Is capitalism capable of an extension of democracy infinitely into the future, which we know is unreal to the Third World already, such that you can talk about a revolution within capitalism or a progressive revolution where you make alliances with segments of the bourgeoisie? The essence of revolution for us will be to reject that notion and to organize movements which consciously reject that notion even when they are struggling for simple reforms.

That will be the challenge. The movements will be struggling for reforms, they will be struggling to shift the relationship of forces between us and capital. Nonetheless, the consciousness that guides that movement has to be that this is not the entirety of the task at hand, that there has to be a destruction of the capitalist system because ultimately it cannot expand to include our needs and is inherently anti-democratic.

We reject the coupling of capitalism and democracy and the idea of endless progressive reform which will lead to a new society. We say there <MI>is<D> a revolutionary moment, the shape of which is relatively unknown. That is up to the masses.

Who Makes the Revolution?

In rebuilding this working-class movement there is the question of the revolutionary subject, a legitimate debate inside the left that we cannot be paralytic about. The writings of Marx, Engels and Lenin, and we ourselves, have a tendency to frame this all in economic and power terms, that is, workers at the point of production can seize the factories therefore….” There is that tendency and I think this must be relativized quickly.

There are social and economic tasks of transformation, the consciousness for which will take many forms which do not necessarily have to be stuffed into the workplace. This consciousness will not simply arise in the workplace. And the raw power question, the narrowness of that approach, must be questioned. I noticed here that some comrades use the terms working-class movement and trade union movement identically. That must be changed.

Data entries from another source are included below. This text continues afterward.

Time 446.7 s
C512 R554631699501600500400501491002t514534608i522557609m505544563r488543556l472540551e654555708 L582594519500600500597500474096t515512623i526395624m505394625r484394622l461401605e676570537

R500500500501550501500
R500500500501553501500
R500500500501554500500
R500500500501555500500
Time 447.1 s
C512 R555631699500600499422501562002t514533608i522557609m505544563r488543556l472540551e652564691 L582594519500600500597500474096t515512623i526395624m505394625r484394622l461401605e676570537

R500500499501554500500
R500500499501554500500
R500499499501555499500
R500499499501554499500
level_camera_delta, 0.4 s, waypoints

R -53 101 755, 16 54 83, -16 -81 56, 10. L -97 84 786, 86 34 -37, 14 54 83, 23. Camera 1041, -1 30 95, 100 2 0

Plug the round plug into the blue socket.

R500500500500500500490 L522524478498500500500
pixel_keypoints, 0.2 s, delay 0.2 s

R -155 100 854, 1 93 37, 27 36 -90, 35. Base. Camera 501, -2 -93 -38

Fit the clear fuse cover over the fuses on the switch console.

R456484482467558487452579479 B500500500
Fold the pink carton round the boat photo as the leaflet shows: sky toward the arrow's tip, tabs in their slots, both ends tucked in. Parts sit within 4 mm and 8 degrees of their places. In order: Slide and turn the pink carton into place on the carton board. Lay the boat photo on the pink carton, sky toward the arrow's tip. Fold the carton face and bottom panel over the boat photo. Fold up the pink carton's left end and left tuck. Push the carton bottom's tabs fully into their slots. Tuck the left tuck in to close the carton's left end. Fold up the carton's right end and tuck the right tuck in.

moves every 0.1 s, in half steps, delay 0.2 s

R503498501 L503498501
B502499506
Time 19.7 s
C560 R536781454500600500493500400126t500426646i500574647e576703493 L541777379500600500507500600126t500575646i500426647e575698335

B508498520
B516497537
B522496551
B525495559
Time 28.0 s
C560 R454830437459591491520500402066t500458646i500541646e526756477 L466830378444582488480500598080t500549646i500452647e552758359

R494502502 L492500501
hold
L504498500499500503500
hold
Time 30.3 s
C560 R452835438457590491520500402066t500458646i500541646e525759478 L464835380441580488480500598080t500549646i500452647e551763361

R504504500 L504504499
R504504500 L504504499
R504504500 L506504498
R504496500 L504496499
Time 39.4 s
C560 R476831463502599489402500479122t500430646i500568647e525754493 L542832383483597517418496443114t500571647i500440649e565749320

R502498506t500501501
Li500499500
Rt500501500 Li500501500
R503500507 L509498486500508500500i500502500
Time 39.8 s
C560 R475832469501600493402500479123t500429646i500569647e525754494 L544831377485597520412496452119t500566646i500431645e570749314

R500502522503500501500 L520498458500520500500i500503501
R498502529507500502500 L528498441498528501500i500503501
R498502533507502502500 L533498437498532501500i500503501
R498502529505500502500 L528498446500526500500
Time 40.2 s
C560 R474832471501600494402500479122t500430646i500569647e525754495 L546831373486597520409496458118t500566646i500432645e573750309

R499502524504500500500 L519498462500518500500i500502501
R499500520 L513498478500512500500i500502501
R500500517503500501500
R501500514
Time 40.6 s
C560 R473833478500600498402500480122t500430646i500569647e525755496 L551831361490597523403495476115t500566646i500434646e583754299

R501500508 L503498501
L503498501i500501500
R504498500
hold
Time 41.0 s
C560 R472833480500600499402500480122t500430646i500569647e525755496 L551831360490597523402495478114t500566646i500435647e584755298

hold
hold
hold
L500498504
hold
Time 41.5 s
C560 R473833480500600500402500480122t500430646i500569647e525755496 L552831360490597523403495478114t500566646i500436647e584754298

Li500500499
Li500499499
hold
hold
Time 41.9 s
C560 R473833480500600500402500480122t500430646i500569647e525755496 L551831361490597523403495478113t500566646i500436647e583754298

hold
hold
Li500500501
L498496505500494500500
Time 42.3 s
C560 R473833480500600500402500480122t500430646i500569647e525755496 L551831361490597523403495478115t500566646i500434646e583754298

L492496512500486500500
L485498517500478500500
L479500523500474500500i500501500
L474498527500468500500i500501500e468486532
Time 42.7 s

What we validate in Marx are the basic laws of motion in the capitalist system and the basic antagonisms that exist between those who work and those who own. We agree that this contradiction will indeed remain inside the capitalist system, giving rise to massive struggles for power, for the ability to identify and seize your own interests on a social scale. But we know that we are only at the very beginning of rebuilding a movement in this period of capitalism.

I wanted to say also, and in particular for those of us in the Fourth International, the post-war events and reliance on the Soviet system, which partly enabled these revolutions, also made it more facile to fully accept as biblical the theory of the permanent revolution. I think that the theory of uneven and combined development and theory of permanent revolution are valid theories. Valid theories. But the proof that we saw of them in the twentieth century was not a pure proof. It was a proof that rested on the existence of the Soviet system.

We identify the needs for class independence, a class movement–and we identify in the Russian Revolution, despite all the questioning I’m doing, proof in the twentieth century that it is possible.

Obviously the collapse of the Soviet system removes the objective basis for three currents inside the socialist movement. This is global regroupment, if you will: The objective basis for a Stalinist movement as slavishly attached to the Soviet model, slavishly protecting its diplomatic interests in the bouregois centers, is over. This current is at sea attempting to redefine itself, mostly moving to the right.

The objective basis for Trotskyism is similarly eroded, for this specific current developed out of Stalinism, self-defined in revolutionary opposition to it. That does not mean that we do’t want to carry on the continuity of revolutionary socialism, as expressed by Trotskyism.

But we have to begin to see the socialist left as encompassing reformism, i.e. social democracy (the objective basis for which is immense in the coming period), and some sort of revolutionary current, of which we will be a part, if we have the objective conditions with a renewal of mass struggle anywhere in the world with which to do it.

The challenge is ahead and we shall see.